Input: A = [1,1,2,2,2,2], target = 5
Output: 12
Explanation:
A[i] = 1, A[j] = A[k] = 2 occurs 12 times:
We choose one 1 from [1,1] in 2 ways,
and two 2s from [2,2,2,2] in 6 ways.
Note:
3 <= A.length <= 3000
0 <= A[i] <= 100
0 <= target <= 300
Solution
Approach 1: Three Pointer
NSum问题很自然地想到用 N(Two) Pointers
Sort the array.
For each i, set T = target - A[i], the remaining target.
We can try using a two-pointer technique to find A[j] + A[k] == T.

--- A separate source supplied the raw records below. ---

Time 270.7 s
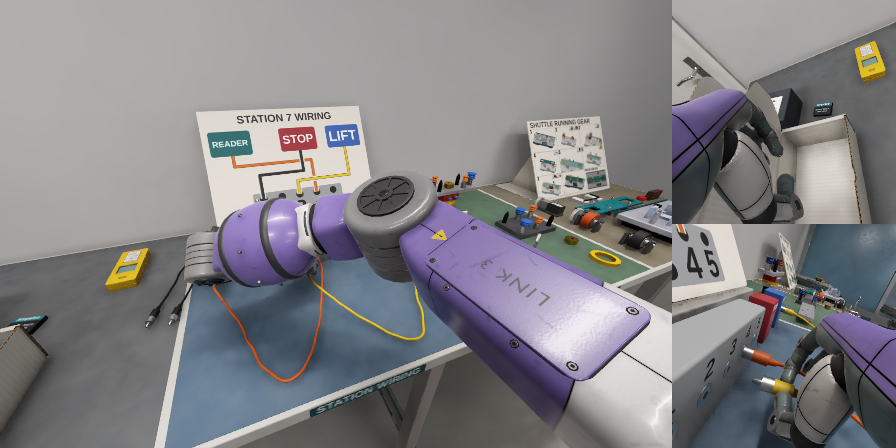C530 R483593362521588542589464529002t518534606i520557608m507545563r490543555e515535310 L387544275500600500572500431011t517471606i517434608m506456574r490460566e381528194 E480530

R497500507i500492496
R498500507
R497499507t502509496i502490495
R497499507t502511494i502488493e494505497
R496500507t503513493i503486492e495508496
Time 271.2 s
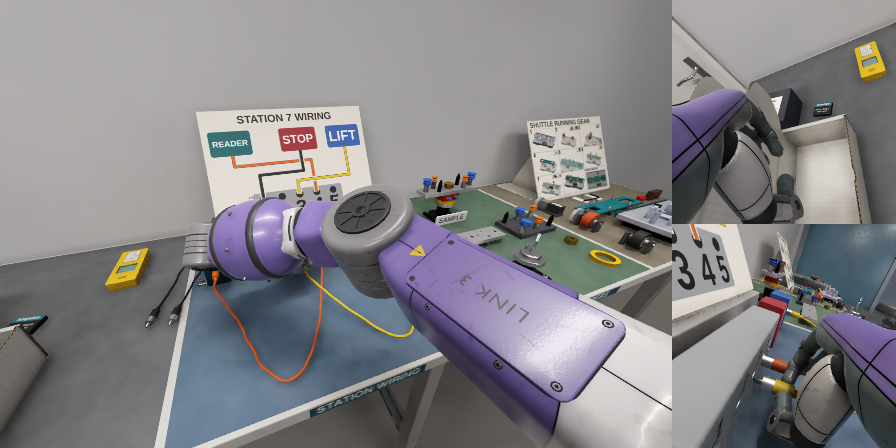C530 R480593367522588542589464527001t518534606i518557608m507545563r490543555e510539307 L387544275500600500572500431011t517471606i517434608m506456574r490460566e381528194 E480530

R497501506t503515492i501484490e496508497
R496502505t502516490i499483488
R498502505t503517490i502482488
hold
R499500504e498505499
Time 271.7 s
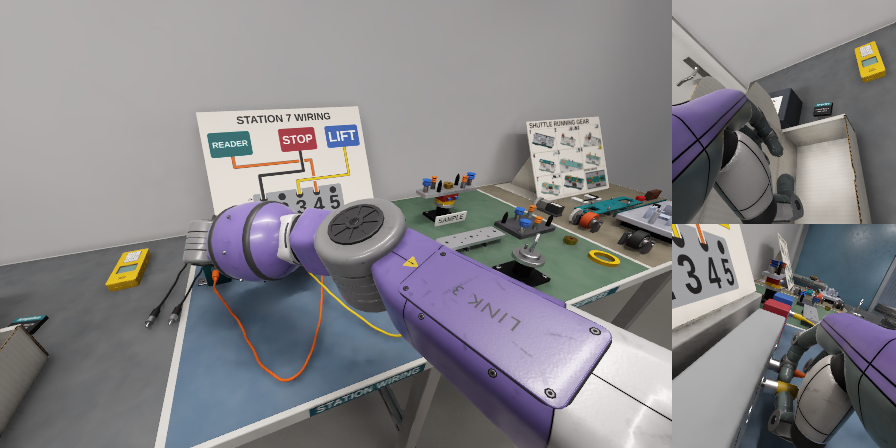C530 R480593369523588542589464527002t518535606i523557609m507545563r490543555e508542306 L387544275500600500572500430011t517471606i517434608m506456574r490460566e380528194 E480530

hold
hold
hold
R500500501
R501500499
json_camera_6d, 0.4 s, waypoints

Whenever A[j] + A[k] == T, we should count the multiplicity of A[j] and A[k].
class Solution {
public int threeSumMulti(int[] A, int target) {
int MOD = 1_000_000_007;
long ans = 0;
Arrays.sort(A);
for (int i = 0; i < A.length; ++i) {
// We'll try to find the number of i < j < k
// with A[j] + A[k] == T, where T = target - A[i].

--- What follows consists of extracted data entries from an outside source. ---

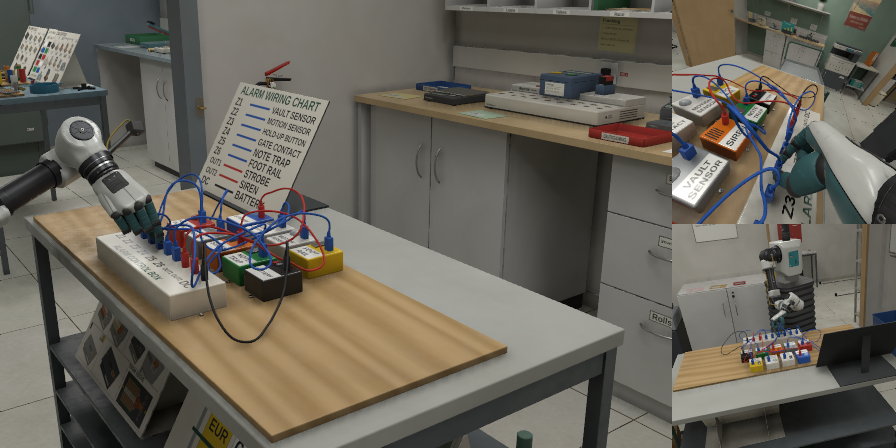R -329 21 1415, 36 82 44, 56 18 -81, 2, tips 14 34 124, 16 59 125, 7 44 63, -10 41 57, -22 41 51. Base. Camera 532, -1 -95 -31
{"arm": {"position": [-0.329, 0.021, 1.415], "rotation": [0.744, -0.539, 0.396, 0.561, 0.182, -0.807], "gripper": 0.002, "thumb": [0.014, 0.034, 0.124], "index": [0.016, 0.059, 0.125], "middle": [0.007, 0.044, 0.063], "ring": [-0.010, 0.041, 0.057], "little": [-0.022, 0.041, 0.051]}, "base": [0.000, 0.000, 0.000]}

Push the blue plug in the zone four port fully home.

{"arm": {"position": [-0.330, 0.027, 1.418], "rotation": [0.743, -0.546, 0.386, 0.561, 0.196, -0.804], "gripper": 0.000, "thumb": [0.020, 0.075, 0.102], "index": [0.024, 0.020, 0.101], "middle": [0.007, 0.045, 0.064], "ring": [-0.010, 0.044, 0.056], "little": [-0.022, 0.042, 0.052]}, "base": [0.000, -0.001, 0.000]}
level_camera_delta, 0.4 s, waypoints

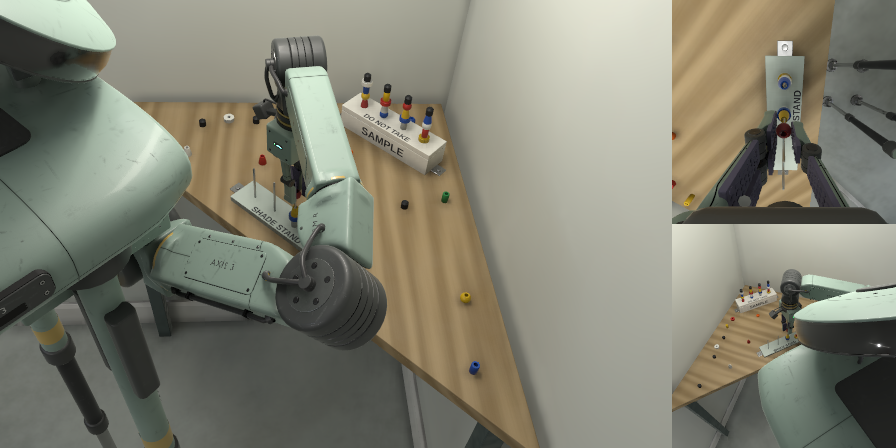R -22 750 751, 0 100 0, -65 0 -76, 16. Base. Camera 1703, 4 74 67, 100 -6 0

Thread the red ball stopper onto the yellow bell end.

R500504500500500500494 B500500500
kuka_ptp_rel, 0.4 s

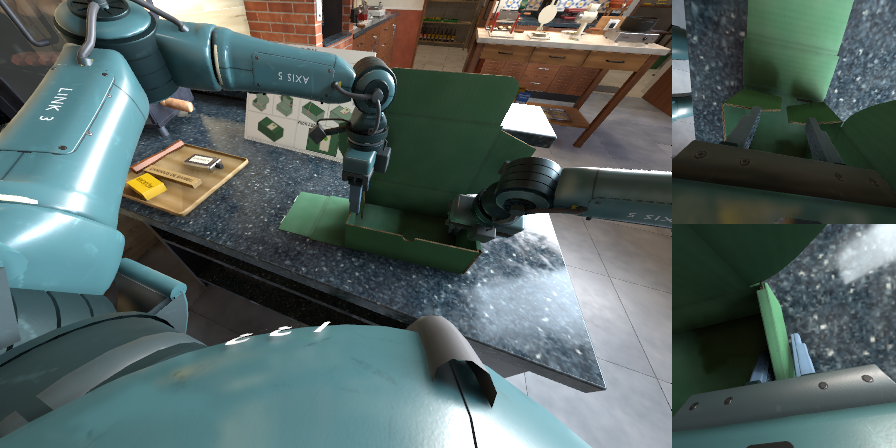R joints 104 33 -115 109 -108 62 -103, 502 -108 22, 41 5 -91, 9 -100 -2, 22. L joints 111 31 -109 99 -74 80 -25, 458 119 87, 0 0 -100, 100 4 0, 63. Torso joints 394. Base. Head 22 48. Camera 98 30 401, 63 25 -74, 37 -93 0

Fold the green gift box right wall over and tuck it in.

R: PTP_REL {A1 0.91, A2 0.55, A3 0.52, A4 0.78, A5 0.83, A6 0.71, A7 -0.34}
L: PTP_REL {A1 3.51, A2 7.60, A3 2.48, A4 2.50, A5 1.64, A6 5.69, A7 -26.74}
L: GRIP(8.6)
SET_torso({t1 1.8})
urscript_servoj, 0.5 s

// The below is a "two sum with multiplicity".
int T = target - A[i];
int j = i+1, k = A.length - 1;
while (j < k) {
// These steps proceed as in a typical two-sum.
if (A[j] + A[k] < T)
j++;
else if (A[j] + A[k] > T)
k--;
else if (A[j] != A[k]) { // We have A[j] + A[k] == T.
// Let's count "left": the number of A[j] == A[j+1] == A[j+2] == ...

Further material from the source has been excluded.